- Gundna Location in Jammu and Kashmir, India Gundna Gundna (India)
- Coordinates: 33°16′N 75°32′E﻿ / ﻿33.26°N 75.54°E
- Country: India
- Union Territory: Jammu and Kashmir
- District: Doda

Population (2011)
- • Total: 1,478

Languages
- • Spoken: Hindi, Kashmiri, Urdu
- Time zone: UTC+5:30 (IST)
- PIN: 182202
- DDC Member: Adv Asim Hashmi (Jammu and Kashmir National Conference)
- BDC Chairperson: Sarshad Nisar Natnoo

= Gundna =

Gundna is a village in Doda district of the Indian union territory of Jammu and Kashmir. The village is located just 40 kilometres from the district headquarters Doda.

==Demographics==
According to the 2011 census of India, Gundna has 366 households. The literacy rate of Gundna village was 53.18% compared to 67.16% of Jammu and Kashmir. In Gundna, Male literacy stands at 70.42% while the female literacy rate was 35.99%.

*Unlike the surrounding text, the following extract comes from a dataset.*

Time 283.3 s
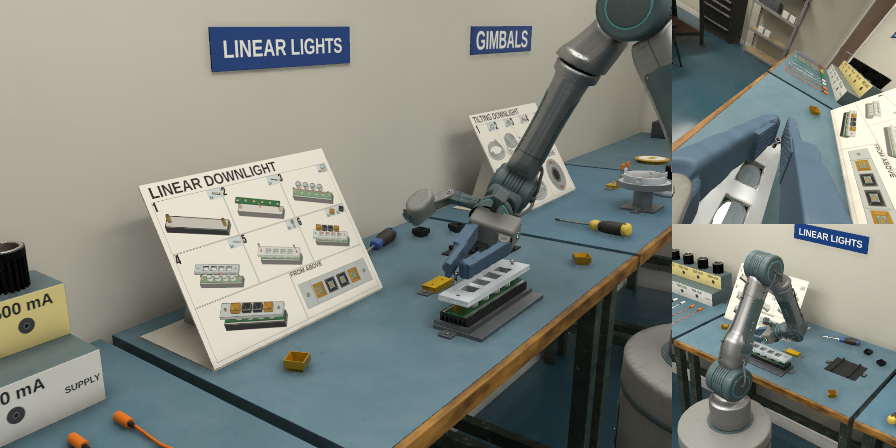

Demographics (2011 Census)
|  | Total | Male | Female |
|---|---|---|---|
| Population | 1478 | 754 | 724 |
| Children aged below 6 years | 252 | 142 | 110 |
| Scheduled caste | 0 | 0 | 0 |
| Scheduled tribe | 0 | 0 | 0 |
| Literacy | 53.18% | 70.42% | 35.99% |
| Workers (all) | 527 | 347 | 180 |
| Main workers (total) | 196 | – | – |
| Marginal workers (total) | 331 | 169 | 162 |

==Transport==
===Road===
Gundna is directly connected by road. In order to travel from Doda to Gundna, one has to travel by the Road via Ghat Bhabore Dhara road.

===Rail===
The nearest major railway station to Gundna is Udhampur Railway Station located at a distance of 131 kilometres respectively.

===Air===
The nearest airport to Gundna is Jammu Airport located at a distance of 190 kilometres and is a 5.5-hour drive.